Suatu sore Pak Lurah menjengukku. Sebelumnya aku sendirian berada di kamar rawat ini. Istriku dan dua anakku berturut-turut dirawat di ruang sebelah. Pak Lurah menyatakan turut prihatin terhadap kondisiku. Pak Lurah memohon maaf karena belum bisa mengatasi masalah sampah di depan rumahku. Ia menginformasikan kepadaku bahwa masalah serupa juga dialami warga-warga lain. Masalah ini juga yang menjadi sorotan banyak media massa. Dari rapat di balai kota yang beberapa hari lalu diikuti oleh Pak Lurah, masalah sampah menjadi problem utama pemerintah kota. Kata Pak Lurah lagi, petugas pengumpul sampah di kota ini makin langka. Setelah banyak warga kaya, pekerjaan memungut sampah dianggap sangat hina.

“Pak Syukur yang biasa mengambil sampah di kelurahan kita sudah sebulan sakit. Tugas itu kemudian digantikan oleh istrinya. Tapi, entah kenapa sejak dua minggu lalu ia tak lagi bekerja. Ketika diminta untuk bekerja lagi mengumpulkan sampah, ia tak mau lagi. Bahkan dengan iming-iming peningkatkan gaji hingga dua kali lipat. Ia menolak. Kata istri Pak Syukur, ia memilih tidak bekerja dan hidup miskin daripada dihina dan diumpat-umpat.

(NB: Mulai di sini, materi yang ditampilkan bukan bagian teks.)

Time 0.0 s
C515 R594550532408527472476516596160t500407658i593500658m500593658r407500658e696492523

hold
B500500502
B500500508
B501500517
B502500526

Aku tak tahu apa yang dimaksud,” terang Pak Lurah sambil memeragakan kejadian ketika ia menemui istri Pak Syukur tadi pagi.

Mendengar penjelasan Pak Lurah, sontak aku terkaget. Masalah ini ternyata timbul gara-gara aku. Yang mengumpat kepada petugas pengumpul sampah itu adalah aku. Ya, aku, seorang pegawai yang bekerja di dinas pemerintah kota yang mengurus tentang kesejahteraan warga. Ternyata akulah penyebab kebusukan itu. Akulah sumber bau busuk itu.

Merasa tidak ada lagi yang perlu Pak Lurah sampaikan kepadaku, ia pamit pulang. Kepergian Pak Lurah menjadikan aku serius berpikir dan merenung.
Kehadiran orang miskin sangat dibutuhkan sebagai penyeimbang dalam kehidupan sosial masyarakat. Mereka tidak dapat dihilangkan atau dimusnahkan. Aku sadar bahwa menghargai orang lain secara manusiawi adalah sesuatu yang paling penting.